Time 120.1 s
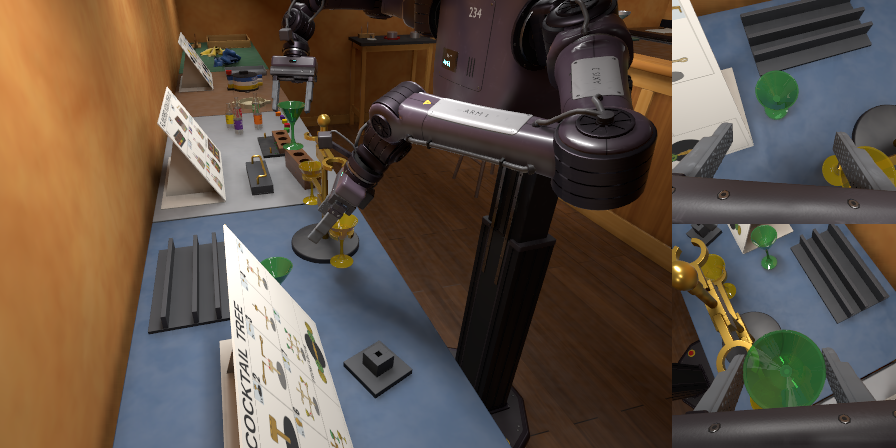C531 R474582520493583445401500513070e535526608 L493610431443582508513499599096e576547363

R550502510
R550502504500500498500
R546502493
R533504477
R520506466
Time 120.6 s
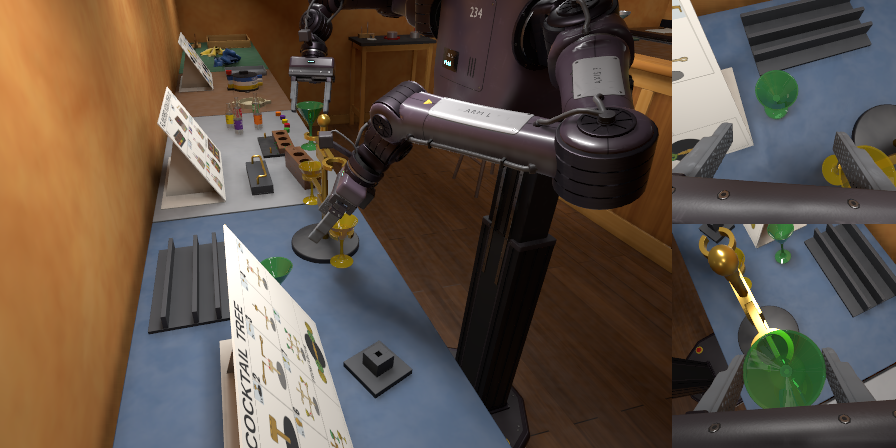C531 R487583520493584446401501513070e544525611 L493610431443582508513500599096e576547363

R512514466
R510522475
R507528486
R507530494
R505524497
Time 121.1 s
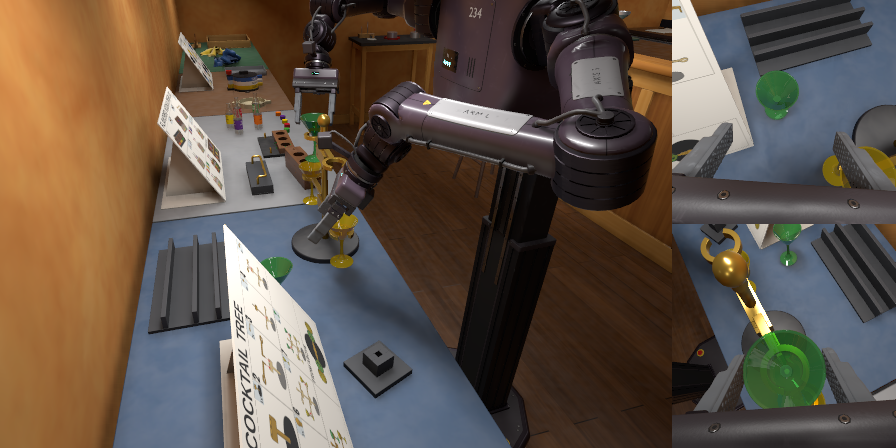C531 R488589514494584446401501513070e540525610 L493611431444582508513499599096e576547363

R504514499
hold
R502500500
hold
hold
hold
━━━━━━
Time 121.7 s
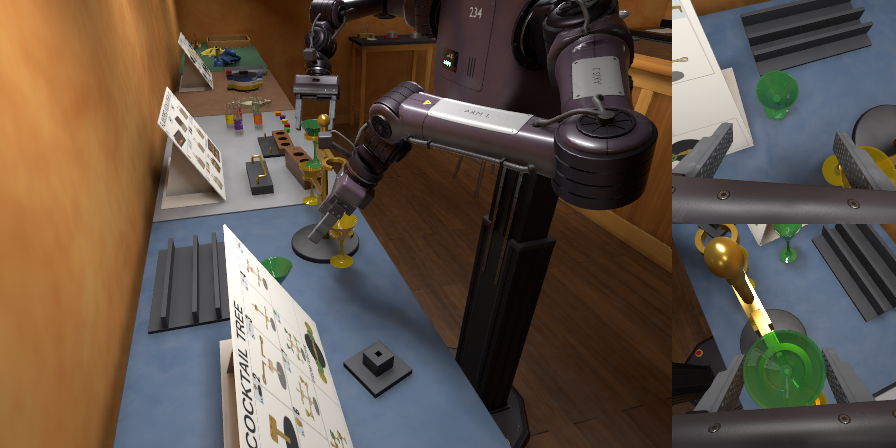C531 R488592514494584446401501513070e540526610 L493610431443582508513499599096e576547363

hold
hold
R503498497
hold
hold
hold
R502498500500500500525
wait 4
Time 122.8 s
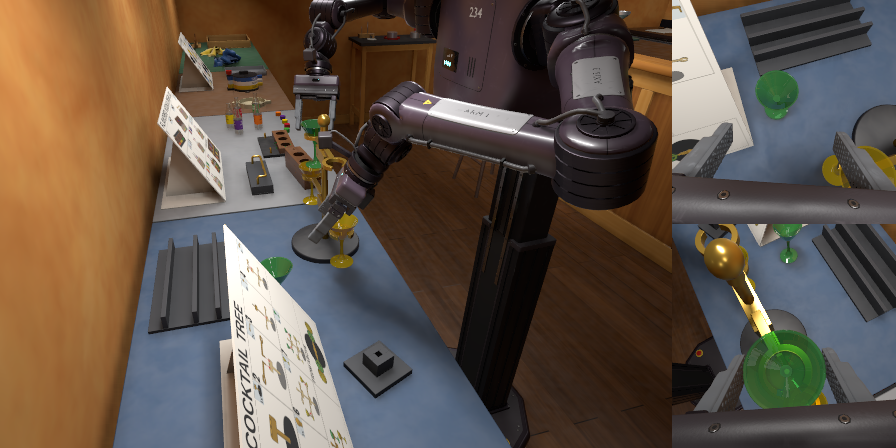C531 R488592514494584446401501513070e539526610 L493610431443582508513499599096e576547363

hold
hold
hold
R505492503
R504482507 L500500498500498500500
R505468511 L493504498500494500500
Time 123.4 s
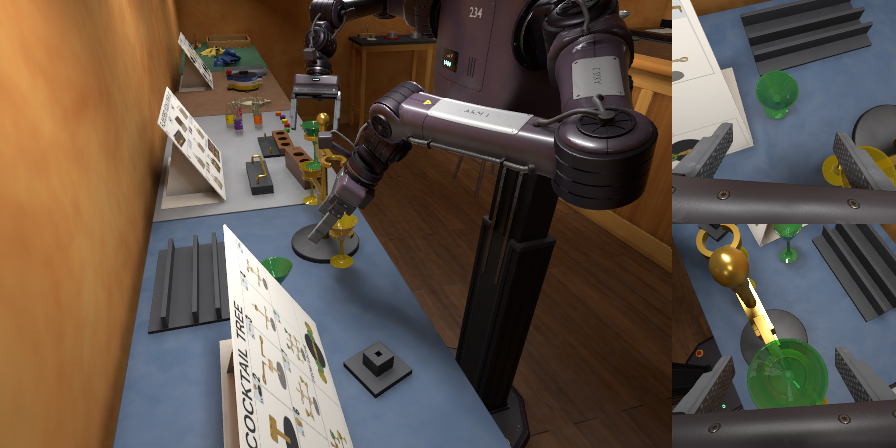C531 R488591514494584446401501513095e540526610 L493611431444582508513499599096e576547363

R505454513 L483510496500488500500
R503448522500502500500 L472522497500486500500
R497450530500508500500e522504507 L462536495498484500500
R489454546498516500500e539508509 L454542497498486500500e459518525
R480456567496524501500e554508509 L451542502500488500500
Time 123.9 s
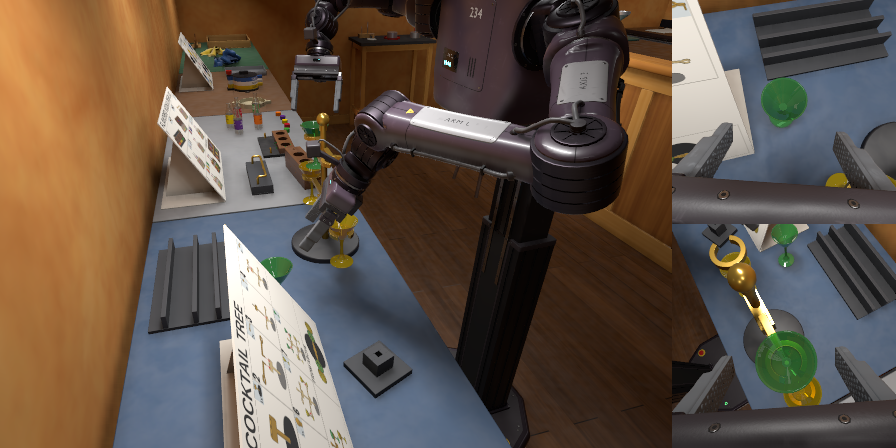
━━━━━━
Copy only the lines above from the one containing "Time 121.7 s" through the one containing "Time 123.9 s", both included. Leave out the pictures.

Time 121.7 s
C531 R488592514494584446401501513070e540526610 L493610431443582508513499599096e576547363

hold
hold
R503498497
hold
hold
hold
R502498500500500500525
wait 4
Time 122.8 s
C531 R488592514494584446401501513070e539526610 L493610431443582508513499599096e576547363

hold
hold
hold
R505492503
R504482507 L500500498500498500500
R505468511 L493504498500494500500
Time 123.4 s
C531 R488591514494584446401501513095e540526610 L493611431444582508513499599096e576547363

R505454513 L483510496500488500500
R503448522500502500500 L472522497500486500500
R497450530500508500500e522504507 L462536495498484500500
R489454546498516500500e539508509 L454542497498486500500e459518525
R480456567496524501500e554508509 L451542502500488500500
Time 123.9 s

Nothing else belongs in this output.